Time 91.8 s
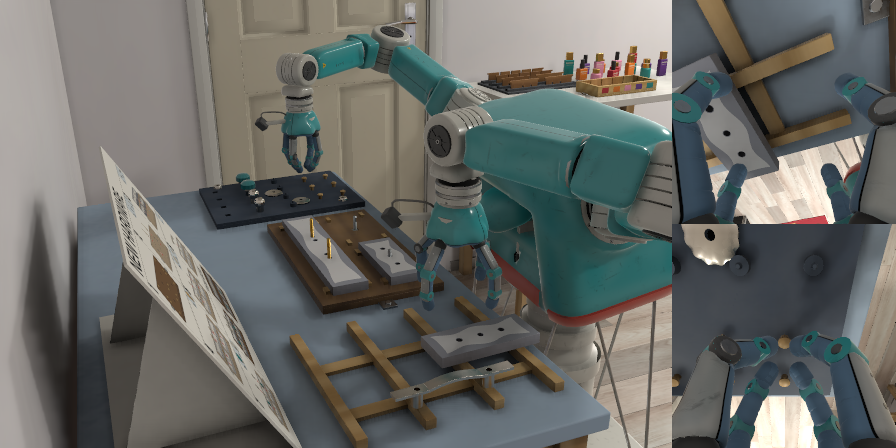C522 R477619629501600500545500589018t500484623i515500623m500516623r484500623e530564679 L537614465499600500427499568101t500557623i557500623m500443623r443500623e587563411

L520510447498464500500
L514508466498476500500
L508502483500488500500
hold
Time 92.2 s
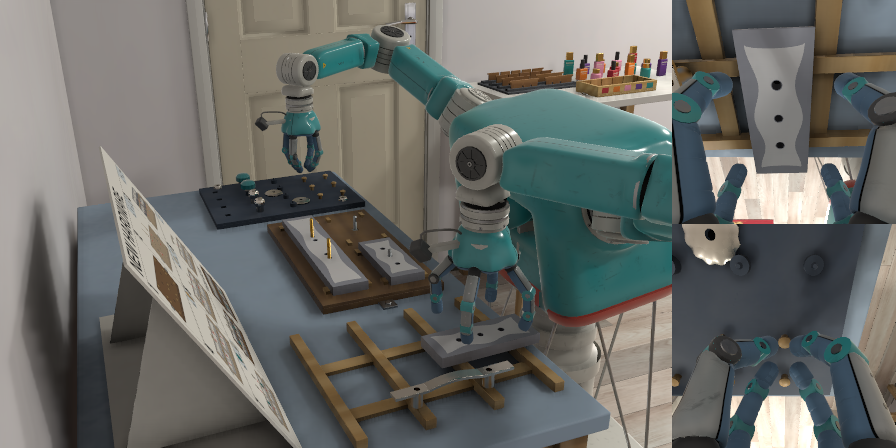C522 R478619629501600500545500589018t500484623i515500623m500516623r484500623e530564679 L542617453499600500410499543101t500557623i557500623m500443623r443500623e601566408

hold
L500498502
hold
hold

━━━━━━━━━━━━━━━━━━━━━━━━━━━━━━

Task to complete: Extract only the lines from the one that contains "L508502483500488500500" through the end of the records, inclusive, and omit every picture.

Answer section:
L508502483500488500500
hold
Time 92.2 s
C522 R478619629501600500545500589018t500484623i515500623m500516623r484500623e530564679 L542617453499600500410499543101t500557623i557500623m500443623r443500623e601566408

hold
L500498502
hold
hold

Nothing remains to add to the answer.